Regrets: We Can Fix It! and Seconds
July 17th, 2014Is there such a thing as an early life crisis? The mid-life crisis, with its restless hookups and material status symbols, is well-trod territory, but it’s the effect of sitting stunned in the car wreckage of a life, wondering just what happened that led to this moment. Is there a point in life just before the crash, when you can see the oncoming car or mailbox, and it’s not yet too late to swerve out of the way–but it will be if you don’t take control right now?
Both Bryan Lee O’Malley’s Seconds and Jess Fink’s We Can Fix It! occupy themselves with that moment. Both were written in their respective author’s early thirties, and concern protagonists of roughly the same age. It’s the age (which I share, being 33 years old as I write this) where you no longer quite feel that anything is possible, but the remaining field of potential isn’t yet suffocating. A co-editor of mine, also about my age, quit recently, and I can understand why; seeing the oncoming car, he decided to make a hard swerve.
Both Seconds and We Can Fix It! employ fantastic devices in mostly mundane settings. Seconds has its magic mushrooms, and We Can Fix It! has its time machine, and both function to the same end: to facilitate the protagonist’s desire to alter the past and live their “mistakes” differently. Naturally, this gives rise to problems in both stories, though the different nature of the obstacles is worth examining.
Seconds is a work of fiction which involves Katie, its heroine, finding a cache of magic mushrooms and instructions on how to use them to undo mistakes. The instructions double as rules: the bearer is meant to get only one mulligan, and it has to be something that occurred on the premises where the do-over kit is found. Naturally, Katie ignores one rule first and then the other–and then a third, totally unwritten rule–leading to disaster. Given the chance to rewrite her life, as her ex/boyfriend/husband Max says, she “started trying to make things better, and now […] can’t stop until things are perfect.”
Katie runs into trouble not just because she breaks the rules, but because the perfection she reaches for using the mushrooms is unattainable. The more mistakes in her relationship with Max she undoes, the further away her goal of owning her own restaurant seems to slip; her two dreams are revealed to be rooted in mutually exclusive choices. Katie has the power, at least for a while, to change whatever she wants, but no retroactive change can truly grant her desire. It isn’t until all her meddling is itself undone that she’s able to move forward in the life she built and forge it into what she wants it to be from there.
Unlike Seconds, We Can Fix It! is a loose autobiography; the time machine angle is more of a framing devices for the vignettes Fink presents of her past. The major stumbling block for Fink isn’t that she changes too much, but that she’s frustrated by her inability to change anything at all. Every time she zaps back to the past, her younger selves are either too confused or too headstrong to listen to any of her supposedly sage advice.
Although what Fink learns is that she can’t change the past, rather than Katie’s lesson that she shouldn’t, they both arrive at roughly the same place: an appreciation of their personal history.

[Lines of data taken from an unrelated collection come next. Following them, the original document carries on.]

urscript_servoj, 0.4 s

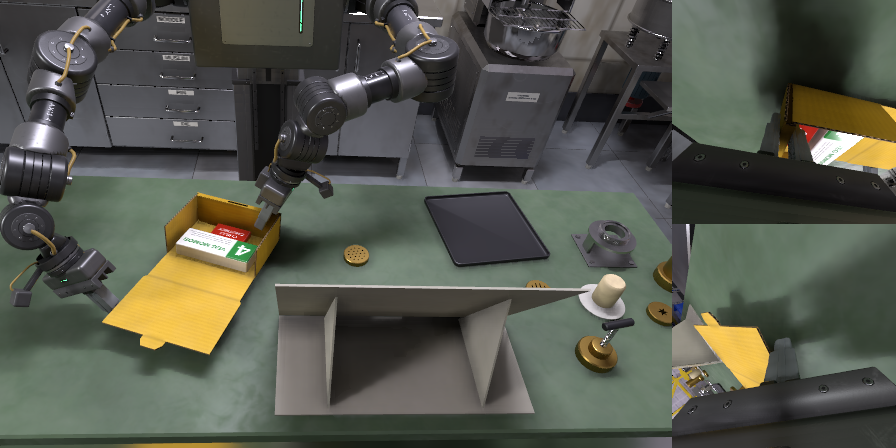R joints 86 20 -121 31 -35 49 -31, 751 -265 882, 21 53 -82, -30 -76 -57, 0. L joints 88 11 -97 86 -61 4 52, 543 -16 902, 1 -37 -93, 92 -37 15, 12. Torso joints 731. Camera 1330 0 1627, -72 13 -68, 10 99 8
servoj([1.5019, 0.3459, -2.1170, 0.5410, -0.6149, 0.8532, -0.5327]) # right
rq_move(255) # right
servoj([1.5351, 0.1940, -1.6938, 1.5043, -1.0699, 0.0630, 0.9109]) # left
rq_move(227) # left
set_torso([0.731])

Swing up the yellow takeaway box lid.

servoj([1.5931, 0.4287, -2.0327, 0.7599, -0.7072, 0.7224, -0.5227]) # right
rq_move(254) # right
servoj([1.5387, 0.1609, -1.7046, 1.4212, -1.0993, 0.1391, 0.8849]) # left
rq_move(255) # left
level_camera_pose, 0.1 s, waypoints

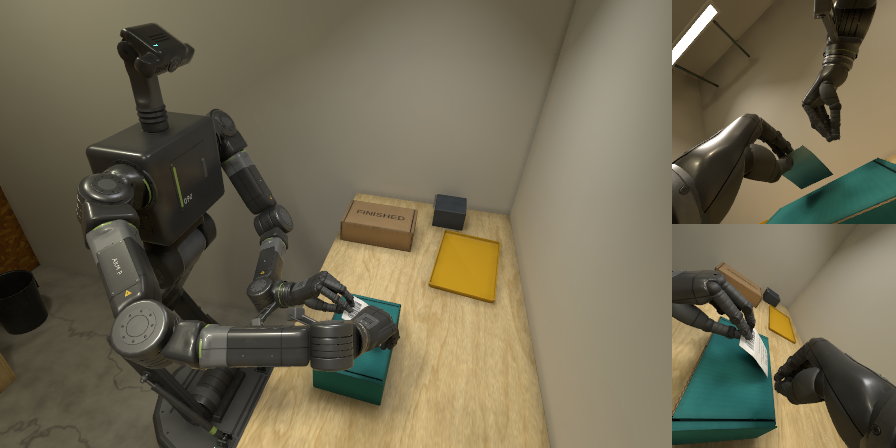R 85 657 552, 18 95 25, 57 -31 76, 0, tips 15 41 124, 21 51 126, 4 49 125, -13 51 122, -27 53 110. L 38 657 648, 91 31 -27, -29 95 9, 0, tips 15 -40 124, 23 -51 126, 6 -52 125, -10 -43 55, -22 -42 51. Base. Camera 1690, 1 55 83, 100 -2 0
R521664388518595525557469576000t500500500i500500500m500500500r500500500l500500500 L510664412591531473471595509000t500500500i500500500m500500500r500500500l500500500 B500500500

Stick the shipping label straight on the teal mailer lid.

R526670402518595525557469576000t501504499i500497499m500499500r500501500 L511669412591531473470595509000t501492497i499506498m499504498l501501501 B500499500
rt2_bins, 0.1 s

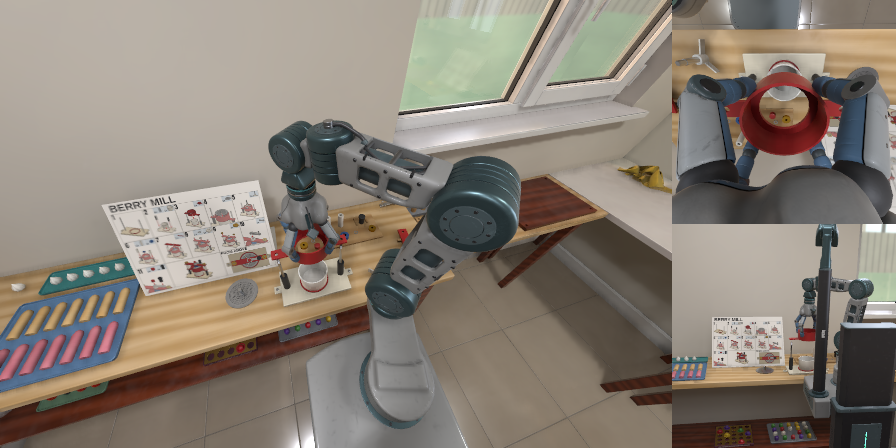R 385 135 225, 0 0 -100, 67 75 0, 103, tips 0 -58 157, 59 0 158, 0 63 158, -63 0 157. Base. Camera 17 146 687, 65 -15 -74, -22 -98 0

After some commiseration with her future self on where her plans went wrong, the last third of Fink’s “time travel memoir” has her revisiting the good times in her early life to prove to herself it’s not all as bad as she remembered. And either way, she finishes the story by returning to her caring spouse and fulfilling career, proving that even a rocky start doesn’t necessarily lead to a tragic end.
Not that Fink’s story is over, or Katie’s either. The terrible fear as we start to feel ourselves settling into a role, seeing the rest of our lives yawning ahead, that it’s all about to go wrong makes us anxious to look to the past to see how it might have been avoided, or how it might still be. In the grip of that fear, we forget that the specter of the coming crisis might only be that and nothing more. If we can find the courage to pay it no heed and keep driving, there’s an even chance things will work themselves out on their own.